登降時に話しやすいよう職員からの声がけや、事務室の入りやすいよう配慮しています。苦情に対しては敏速に対応しています。
園内研修グループ「危機管理」グループを中心に緊急マニュアル・災害時マニュアル・怪我、事故マニュアルを作成し、定期的に避難訓練や危機管理訓練を行っています。散歩時には独自の散歩マップを作成し安全対策に心がけています。
ヒヤリハットを作成し、原因を究明し、防止に努めています。
地域との交流・連携
実習生等の受け入れにあたっては、マニュアルを整備し、職員に周知し、子ども達や保護者には掲示板にてお知らせをして多くの実習生を受け入れています。受け入れの意義や方針についてわかりやすい掲示と保護者説明会での伝達を今後検討していきます。

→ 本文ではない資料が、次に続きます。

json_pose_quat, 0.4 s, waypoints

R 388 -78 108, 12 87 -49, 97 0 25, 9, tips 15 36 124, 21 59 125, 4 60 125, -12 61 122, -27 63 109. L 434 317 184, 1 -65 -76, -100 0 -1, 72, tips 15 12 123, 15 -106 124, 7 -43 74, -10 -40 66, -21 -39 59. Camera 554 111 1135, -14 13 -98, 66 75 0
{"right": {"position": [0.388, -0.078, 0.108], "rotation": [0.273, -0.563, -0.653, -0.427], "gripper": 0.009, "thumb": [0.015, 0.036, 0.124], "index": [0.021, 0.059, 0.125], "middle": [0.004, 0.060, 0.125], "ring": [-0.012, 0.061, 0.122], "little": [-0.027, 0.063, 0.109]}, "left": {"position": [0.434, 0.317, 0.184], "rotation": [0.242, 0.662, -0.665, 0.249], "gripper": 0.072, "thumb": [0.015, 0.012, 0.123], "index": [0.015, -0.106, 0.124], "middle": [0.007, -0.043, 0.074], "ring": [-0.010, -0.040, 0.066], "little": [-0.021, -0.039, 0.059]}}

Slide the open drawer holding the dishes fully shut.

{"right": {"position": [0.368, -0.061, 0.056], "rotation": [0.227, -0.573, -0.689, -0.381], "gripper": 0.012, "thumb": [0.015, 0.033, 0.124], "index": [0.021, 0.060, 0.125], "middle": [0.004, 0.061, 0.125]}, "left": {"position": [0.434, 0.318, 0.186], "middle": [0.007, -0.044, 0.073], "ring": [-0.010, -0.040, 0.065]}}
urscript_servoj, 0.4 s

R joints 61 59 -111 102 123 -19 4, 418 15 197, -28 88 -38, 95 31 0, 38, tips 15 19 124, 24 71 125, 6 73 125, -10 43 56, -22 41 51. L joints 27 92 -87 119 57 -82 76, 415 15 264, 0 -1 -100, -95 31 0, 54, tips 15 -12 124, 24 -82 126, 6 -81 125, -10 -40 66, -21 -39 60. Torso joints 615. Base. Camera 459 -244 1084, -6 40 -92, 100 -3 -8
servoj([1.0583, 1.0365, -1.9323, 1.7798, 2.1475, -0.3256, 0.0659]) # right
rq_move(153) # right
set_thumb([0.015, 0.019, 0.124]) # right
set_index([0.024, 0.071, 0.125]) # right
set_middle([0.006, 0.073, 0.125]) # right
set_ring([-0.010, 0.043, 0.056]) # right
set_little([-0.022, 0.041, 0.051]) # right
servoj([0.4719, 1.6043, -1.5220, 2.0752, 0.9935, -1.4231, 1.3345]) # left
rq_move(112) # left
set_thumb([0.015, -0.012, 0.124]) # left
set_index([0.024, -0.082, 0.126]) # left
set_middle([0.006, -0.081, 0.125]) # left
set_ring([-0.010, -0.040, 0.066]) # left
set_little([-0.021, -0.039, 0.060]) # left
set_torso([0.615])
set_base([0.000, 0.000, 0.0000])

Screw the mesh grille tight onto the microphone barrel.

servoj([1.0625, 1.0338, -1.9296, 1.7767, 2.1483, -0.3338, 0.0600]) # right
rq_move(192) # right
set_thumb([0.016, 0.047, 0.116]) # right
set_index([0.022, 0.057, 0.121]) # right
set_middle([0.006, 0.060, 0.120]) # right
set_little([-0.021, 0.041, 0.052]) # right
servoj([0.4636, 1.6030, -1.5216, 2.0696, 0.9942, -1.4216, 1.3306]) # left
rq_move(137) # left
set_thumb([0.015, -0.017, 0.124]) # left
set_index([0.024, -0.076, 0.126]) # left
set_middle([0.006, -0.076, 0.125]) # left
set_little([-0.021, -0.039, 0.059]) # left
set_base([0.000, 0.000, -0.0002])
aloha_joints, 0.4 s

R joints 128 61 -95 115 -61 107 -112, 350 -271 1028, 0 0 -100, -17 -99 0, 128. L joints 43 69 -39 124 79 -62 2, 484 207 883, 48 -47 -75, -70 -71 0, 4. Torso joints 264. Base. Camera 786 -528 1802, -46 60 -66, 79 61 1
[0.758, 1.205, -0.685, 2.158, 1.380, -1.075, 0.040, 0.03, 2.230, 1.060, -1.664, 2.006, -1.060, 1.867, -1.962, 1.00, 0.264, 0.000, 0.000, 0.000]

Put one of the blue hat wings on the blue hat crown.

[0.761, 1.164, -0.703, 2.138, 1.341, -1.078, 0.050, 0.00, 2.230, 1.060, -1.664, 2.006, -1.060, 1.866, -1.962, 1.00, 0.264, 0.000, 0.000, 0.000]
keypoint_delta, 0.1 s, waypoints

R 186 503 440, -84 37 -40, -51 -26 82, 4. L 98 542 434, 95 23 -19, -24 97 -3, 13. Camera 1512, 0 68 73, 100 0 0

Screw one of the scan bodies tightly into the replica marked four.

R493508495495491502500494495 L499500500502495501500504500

地域関係機関とは、情報交換や情報収集は積極的に行い交流を図っています。保護者には専門機関の情報提供をしています。
立地条件による、小学校との関わりが限られています。異年齢交流の観点からも積極的な関わりを望みます。
また、民生・児童委員や自治会等の交流も季節行事等を通して交流が図れる機会を設けることを期待します。
運営上の透明性の確保と継続性
守秘義務や社会福祉事業に従事する者の倫理については会議で全職員に周知しています。経営改善は定期的な様々な会議で行い、独自予算を持たないなか、役所とのつながりを密にして職員が運営に関して知恵を出し合い、実現のため力を注いでいます。保育において職員が主流となって討議する姿勢が開放的な保育・職員連携の原点になっています。
人事評価で各職員の目標や課題点などを明確にする機会があり、職員はそれに向かい遂行しています。
保護者とは、園の運営状況については、保護者役員会にて公開し、改善にあたっては、園独自で利用者アンケートをとり役立てています。
職員の資質向上の促進
職員は園内研修を活発に行っています。園長は、市主催の研修をはじめ各種の研修に積極的に参加できるような配慮をしています。各種マニュアルの見直しは内部研修にもなっています。新人職員の育成への意識が高く、経験豊かな職員からの学びが新人職員の日々の研修になり、外部研修にも均等に行き、報告会を開き共通の学びにしています。
リーダーの取りまとめや園長との個人面談にこだわらず普段から要望・提案をオープンにしており、直接園長へ話せる雰囲気があります。
乳児・幼児会議、全体会議、食育グループ・危機管理グループ・環境グループなど多くの話し合いの場を通じて点検評価も行い、コミュニケーションが活発になり会議の場だけにこだわらず日々向上への提案ができる雰囲気も作っています。